そして翌日。アルトはさらにその倍の、人智を超えた質量の神聖マナを神樹へと流し込んだ。  ――その瞬間だった。


――ズズ……ズズズ……。


 聖都の地下から、不吉な地響きが響き渡る。  あまりにも急激に、かつ膨大な聖なるエネルギーが地底へと流れ込んだことで、深淵で飢えていた「負の存在」が、極上の餌に誘われるように目を覚ましてしまったのだ。


「……何かが来る。地脈が悲鳴を上げているぞ!」


 オーガスト王は瞬時に表情を引き締めた。  神樹の根元、アルトが魔力を注いでいた場所から、どす黒い魔素の霧が噴き出し、地面を割って巨大な「あぎと」が姿を現す。

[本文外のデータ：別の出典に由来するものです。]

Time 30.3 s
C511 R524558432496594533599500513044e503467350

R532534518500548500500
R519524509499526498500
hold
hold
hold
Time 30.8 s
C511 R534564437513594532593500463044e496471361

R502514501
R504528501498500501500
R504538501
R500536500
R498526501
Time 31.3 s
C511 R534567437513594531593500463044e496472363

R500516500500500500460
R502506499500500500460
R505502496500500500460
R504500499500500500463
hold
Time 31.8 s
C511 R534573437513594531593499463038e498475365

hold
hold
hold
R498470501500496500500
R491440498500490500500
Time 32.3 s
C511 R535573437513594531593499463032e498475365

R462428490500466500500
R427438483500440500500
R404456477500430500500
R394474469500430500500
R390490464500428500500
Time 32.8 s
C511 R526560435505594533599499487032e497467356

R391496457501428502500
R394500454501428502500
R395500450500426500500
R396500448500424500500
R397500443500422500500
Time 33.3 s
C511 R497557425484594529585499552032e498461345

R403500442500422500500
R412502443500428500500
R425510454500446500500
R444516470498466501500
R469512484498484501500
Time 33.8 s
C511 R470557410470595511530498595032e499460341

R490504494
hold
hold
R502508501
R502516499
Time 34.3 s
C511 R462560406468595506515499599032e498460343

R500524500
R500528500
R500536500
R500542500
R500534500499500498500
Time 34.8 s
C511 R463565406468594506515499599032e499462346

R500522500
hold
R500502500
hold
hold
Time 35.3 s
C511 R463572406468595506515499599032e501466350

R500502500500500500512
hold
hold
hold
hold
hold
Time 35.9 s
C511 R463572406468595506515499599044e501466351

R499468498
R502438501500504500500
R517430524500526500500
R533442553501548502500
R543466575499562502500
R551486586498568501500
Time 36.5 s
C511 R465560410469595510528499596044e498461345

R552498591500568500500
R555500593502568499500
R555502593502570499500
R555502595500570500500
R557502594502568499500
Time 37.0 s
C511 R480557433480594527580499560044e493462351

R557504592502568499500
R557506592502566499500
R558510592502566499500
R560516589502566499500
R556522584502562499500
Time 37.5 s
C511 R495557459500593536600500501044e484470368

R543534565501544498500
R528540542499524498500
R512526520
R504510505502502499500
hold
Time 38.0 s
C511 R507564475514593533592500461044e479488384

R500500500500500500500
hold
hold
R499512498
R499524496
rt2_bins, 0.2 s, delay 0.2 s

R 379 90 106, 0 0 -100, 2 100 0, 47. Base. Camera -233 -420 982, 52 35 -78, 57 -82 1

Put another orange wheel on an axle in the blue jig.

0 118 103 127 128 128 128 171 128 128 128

「アルト殿、セラフィナを連れて下がれ! ……来おった。我ら王族が数百年代々封印し続けてきた、地の底の『貪食者エルダー・イーター』が!」


 長らくマナ不足で眠っていた厄災は、アルトが注ぎ込んだ過剰なまでの善意マナを吸収し、皮肉にも完全な覚醒を遂げてしまった。  王は自ら魔導回路を起動させ、迎撃の構えをとる。アルトの純粋な想いが、聖都を未曾有の危機へと陥れようとしていた。